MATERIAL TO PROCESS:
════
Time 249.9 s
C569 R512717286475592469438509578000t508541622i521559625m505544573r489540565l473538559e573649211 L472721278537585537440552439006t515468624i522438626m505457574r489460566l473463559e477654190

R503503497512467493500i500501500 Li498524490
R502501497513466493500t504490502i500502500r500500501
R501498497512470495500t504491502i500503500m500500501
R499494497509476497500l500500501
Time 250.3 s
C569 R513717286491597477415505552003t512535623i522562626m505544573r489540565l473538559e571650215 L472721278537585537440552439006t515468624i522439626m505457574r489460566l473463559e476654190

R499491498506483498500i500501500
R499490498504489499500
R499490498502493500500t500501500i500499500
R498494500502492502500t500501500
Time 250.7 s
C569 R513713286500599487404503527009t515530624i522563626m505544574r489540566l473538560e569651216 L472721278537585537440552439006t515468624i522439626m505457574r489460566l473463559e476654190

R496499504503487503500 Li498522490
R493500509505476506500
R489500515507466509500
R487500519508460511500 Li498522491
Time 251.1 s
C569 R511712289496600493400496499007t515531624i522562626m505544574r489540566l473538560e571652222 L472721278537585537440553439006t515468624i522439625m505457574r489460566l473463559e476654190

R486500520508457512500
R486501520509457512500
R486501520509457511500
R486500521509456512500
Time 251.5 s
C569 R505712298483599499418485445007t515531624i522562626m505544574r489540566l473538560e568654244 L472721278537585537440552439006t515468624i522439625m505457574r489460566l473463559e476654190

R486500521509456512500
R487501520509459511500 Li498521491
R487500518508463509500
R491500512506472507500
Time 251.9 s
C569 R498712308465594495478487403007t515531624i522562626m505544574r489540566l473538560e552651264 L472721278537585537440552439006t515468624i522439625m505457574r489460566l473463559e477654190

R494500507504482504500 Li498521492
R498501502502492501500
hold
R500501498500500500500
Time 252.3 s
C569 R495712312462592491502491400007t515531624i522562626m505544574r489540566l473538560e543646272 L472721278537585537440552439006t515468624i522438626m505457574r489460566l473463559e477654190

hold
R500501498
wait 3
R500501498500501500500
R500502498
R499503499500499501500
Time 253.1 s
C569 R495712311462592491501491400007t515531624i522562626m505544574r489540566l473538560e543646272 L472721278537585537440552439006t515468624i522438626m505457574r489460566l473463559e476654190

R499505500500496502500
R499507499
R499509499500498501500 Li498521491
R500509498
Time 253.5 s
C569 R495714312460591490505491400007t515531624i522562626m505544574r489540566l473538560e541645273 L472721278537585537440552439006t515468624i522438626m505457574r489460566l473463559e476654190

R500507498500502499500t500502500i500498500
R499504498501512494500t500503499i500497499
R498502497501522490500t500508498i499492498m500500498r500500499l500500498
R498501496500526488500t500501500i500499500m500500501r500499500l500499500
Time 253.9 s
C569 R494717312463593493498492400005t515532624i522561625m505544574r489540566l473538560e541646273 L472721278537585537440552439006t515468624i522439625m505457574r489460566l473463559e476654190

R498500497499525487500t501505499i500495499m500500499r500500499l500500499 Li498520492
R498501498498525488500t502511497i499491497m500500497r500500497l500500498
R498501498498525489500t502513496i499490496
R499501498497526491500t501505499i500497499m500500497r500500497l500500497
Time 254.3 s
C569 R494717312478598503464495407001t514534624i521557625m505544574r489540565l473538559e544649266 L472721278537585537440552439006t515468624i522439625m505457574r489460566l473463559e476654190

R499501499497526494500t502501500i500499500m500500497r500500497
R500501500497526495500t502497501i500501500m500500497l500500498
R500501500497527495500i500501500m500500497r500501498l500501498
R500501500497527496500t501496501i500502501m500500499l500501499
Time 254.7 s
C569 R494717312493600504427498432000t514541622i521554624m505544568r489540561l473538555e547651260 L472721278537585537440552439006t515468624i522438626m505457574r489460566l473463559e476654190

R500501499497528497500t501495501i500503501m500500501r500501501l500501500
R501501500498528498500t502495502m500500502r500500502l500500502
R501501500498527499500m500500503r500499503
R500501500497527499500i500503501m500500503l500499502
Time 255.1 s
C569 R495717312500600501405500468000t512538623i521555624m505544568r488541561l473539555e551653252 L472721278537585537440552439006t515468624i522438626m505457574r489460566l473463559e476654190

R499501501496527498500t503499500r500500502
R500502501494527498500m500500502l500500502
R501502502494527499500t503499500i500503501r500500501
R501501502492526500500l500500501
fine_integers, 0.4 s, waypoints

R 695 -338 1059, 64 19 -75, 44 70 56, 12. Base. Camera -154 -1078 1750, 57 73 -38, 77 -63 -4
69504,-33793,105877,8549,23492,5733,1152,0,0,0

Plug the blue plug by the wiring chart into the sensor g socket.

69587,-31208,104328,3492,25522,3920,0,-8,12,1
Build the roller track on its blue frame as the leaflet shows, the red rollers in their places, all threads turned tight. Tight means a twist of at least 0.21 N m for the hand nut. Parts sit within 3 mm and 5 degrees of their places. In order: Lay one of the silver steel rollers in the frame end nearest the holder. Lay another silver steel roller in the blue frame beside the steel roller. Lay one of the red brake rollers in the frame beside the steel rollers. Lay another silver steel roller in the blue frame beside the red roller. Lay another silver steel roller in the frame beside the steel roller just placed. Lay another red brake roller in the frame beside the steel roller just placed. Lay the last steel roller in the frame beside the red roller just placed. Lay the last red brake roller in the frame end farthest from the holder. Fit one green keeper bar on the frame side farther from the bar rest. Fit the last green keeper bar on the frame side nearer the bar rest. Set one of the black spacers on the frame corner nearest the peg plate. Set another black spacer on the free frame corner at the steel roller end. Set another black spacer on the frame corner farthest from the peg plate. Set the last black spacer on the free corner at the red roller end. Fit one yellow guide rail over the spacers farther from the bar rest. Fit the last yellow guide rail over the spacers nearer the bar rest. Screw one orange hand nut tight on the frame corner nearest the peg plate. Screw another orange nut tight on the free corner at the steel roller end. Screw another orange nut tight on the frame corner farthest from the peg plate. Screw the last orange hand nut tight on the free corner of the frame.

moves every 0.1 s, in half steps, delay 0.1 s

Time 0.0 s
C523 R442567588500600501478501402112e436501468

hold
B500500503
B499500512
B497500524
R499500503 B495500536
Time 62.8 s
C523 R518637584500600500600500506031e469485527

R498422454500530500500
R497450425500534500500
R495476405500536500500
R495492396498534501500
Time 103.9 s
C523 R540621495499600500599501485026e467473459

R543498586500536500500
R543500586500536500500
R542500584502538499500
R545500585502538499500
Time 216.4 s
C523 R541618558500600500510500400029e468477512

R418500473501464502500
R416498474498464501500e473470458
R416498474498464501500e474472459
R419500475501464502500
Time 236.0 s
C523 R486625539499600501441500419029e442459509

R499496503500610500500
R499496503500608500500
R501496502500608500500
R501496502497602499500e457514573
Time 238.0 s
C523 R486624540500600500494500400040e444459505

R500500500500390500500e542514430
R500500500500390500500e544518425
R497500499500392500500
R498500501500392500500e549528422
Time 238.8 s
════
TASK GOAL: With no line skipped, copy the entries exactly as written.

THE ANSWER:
Time 249.9 s
C569 R512717286475592469438509578000t508541622i521559625m505544573r489540565l473538559e573649211 L472721278537585537440552439006t515468624i522438626m505457574r489460566l473463559e477654190

R503503497512467493500i500501500 Li498524490
R502501497513466493500t504490502i500502500r500500501
R501498497512470495500t504491502i500503500m500500501
R499494497509476497500l500500501
Time 250.3 s
C569 R513717286491597477415505552003t512535623i522562626m505544573r489540565l473538559e571650215 L472721278537585537440552439006t515468624i522439626m505457574r489460566l473463559e476654190

R499491498506483498500i500501500
R499490498504489499500
R499490498502493500500t500501500i500499500
R498494500502492502500t500501500
Time 250.7 s
C569 R513713286500599487404503527009t515530624i522563626m505544574r489540566l473538560e569651216 L472721278537585537440552439006t515468624i522439626m505457574r489460566l473463559e476654190

R496499504503487503500 Li498522490
R493500509505476506500
R489500515507466509500
R487500519508460511500 Li498522491
Time 251.1 s
C569 R511712289496600493400496499007t515531624i522562626m505544574r489540566l473538560e571652222 L472721278537585537440553439006t515468624i522439625m505457574r489460566l473463559e476654190

R486500520508457512500
R486501520509457512500
R486501520509457511500
R486500521509456512500
Time 251.5 s
C569 R505712298483599499418485445007t515531624i522562626m505544574r489540566l473538560e568654244 L472721278537585537440552439006t515468624i522439625m505457574r489460566l473463559e476654190

R486500521509456512500
R487501520509459511500 Li498521491
R487500518508463509500
R491500512506472507500
Time 251.9 s
C569 R498712308465594495478487403007t515531624i522562626m505544574r489540566l473538560e552651264 L472721278537585537440552439006t515468624i522439625m505457574r489460566l473463559e477654190

R494500507504482504500 Li498521492
R498501502502492501500
hold
R500501498500500500500
Time 252.3 s
C569 R495712312462592491502491400007t515531624i522562626m505544574r489540566l473538560e543646272 L472721278537585537440552439006t515468624i522438626m505457574r489460566l473463559e477654190

hold
R500501498
wait 3
R500501498500501500500
R500502498
R499503499500499501500
Time 253.1 s
C569 R495712311462592491501491400007t515531624i522562626m505544574r489540566l473538560e543646272 L472721278537585537440552439006t515468624i522438626m505457574r489460566l473463559e476654190

R499505500500496502500
R499507499
R499509499500498501500 Li498521491
R500509498
Time 253.5 s
C569 R495714312460591490505491400007t515531624i522562626m505544574r489540566l473538560e541645273 L472721278537585537440552439006t515468624i522438626m505457574r489460566l473463559e476654190

R500507498500502499500t500502500i500498500
R499504498501512494500t500503499i500497499
R498502497501522490500t500508498i499492498m500500498r500500499l500500498
R498501496500526488500t500501500i500499500m500500501r500499500l500499500
Time 253.9 s
C569 R494717312463593493498492400005t515532624i522561625m505544574r489540566l473538560e541646273 L472721278537585537440552439006t515468624i522439625m505457574r489460566l473463559e476654190

R498500497499525487500t501505499i500495499m500500499r500500499l500500499 Li498520492
R498501498498525488500t502511497i499491497m500500497r500500497l500500498
R498501498498525489500t502513496i499490496
R499501498497526491500t501505499i500497499m500500497r500500497l500500497
Time 254.3 s
C569 R494717312478598503464495407001t514534624i521557625m505544574r489540565l473538559e544649266 L472721278537585537440552439006t515468624i522439625m505457574r489460566l473463559e476654190

R499501499497526494500t502501500i500499500m500500497r500500497
R500501500497526495500t502497501i500501500m500500497l500500498
R500501500497527495500i500501500m500500497r500501498l500501498
R500501500497527496500t501496501i500502501m500500499l500501499
Time 254.7 s
C569 R494717312493600504427498432000t514541622i521554624m505544568r489540561l473538555e547651260 L472721278537585537440552439006t515468624i522438626m505457574r489460566l473463559e476654190

R500501499497528497500t501495501i500503501m500500501r500501501l500501500
R501501500498528498500t502495502m500500502r500500502l500500502
R501501500498527499500m500500503r500499503
R500501500497527499500i500503501m500500503l500499502
Time 255.1 s
C569 R495717312500600501405500468000t512538623i521555624m505544568r488541561l473539555e551653252 L472721278537585537440552439006t515468624i522438626m505457574r489460566l473463559e476654190

R499501501496527498500t503499500r500500502
R500502501494527498500m500500502l500500502
R501502502494527499500t503499500i500503501r500500501
R501501502492526500500l500500501
fine_integers, 0.4 s, waypoints

R 695 -338 1059, 64 19 -75, 44 70 56, 12. Base. Camera -154 -1078 1750, 57 73 -38, 77 -63 -4
69504,-33793,105877,8549,23492,5733,1152,0,0,0

Plug the blue plug by the wiring chart into the sensor g socket.

69587,-31208,104328,3492,25522,3920,0,-8,12,1
Build the roller track on its blue frame as the leaflet shows, the red rollers in their places, all threads turned tight. Tight means a twist of at least 0.21 N m for the hand nut. Parts sit within 3 mm and 5 degrees of their places. In order: Lay one of the silver steel rollers in the frame end nearest the holder. Lay another silver steel roller in the blue frame beside the steel roller. Lay one of the red brake rollers in the frame beside the steel rollers. Lay another silver steel roller in the blue frame beside the red roller. Lay another silver steel roller in the frame beside the steel roller just placed. Lay another red brake roller in the frame beside the steel roller just placed. Lay the last steel roller in the frame beside the red roller just placed. Lay the last red brake roller in the frame end farthest from the holder. Fit one green keeper bar on the frame side farther from the bar rest. Fit the last green keeper bar on the frame side nearer the bar rest. Set one of the black spacers on the frame corner nearest the peg plate. Set another black spacer on the free frame corner at the steel roller end. Set another black spacer on the frame corner farthest from the peg plate. Set the last black spacer on the free corner at the red roller end. Fit one yellow guide rail over the spacers farther from the bar rest. Fit the last yellow guide rail over the spacers nearer the bar rest. Screw one orange hand nut tight on the frame corner nearest the peg plate. Screw another orange nut tight on the free corner at the steel roller end. Screw another orange nut tight on the frame corner farthest from the peg plate. Screw the last orange hand nut tight on the free corner of the frame.

moves every 0.1 s, in half steps, delay 0.1 s

Time 0.0 s
C523 R442567588500600501478501402112e436501468

hold
B500500503
B499500512
B497500524
R499500503 B495500536
Time 62.8 s
C523 R518637584500600500600500506031e469485527

R498422454500530500500
R497450425500534500500
R495476405500536500500
R495492396498534501500
Time 103.9 s
C523 R540621495499600500599501485026e467473459

R543498586500536500500
R543500586500536500500
R542500584502538499500
R545500585502538499500
Time 216.4 s
C523 R541618558500600500510500400029e468477512

R418500473501464502500
R416498474498464501500e473470458
R416498474498464501500e474472459
R419500475501464502500
Time 236.0 s
C523 R486625539499600501441500419029e442459509

R499496503500610500500
R499496503500608500500
R501496502500608500500
R501496502497602499500e457514573
Time 238.0 s
C523 R486624540500600500494500400040e444459505

R500500500500390500500e542514430
R500500500500390500500e544518425
R497500499500392500500
R498500501500392500500e549528422
Time 238.8 s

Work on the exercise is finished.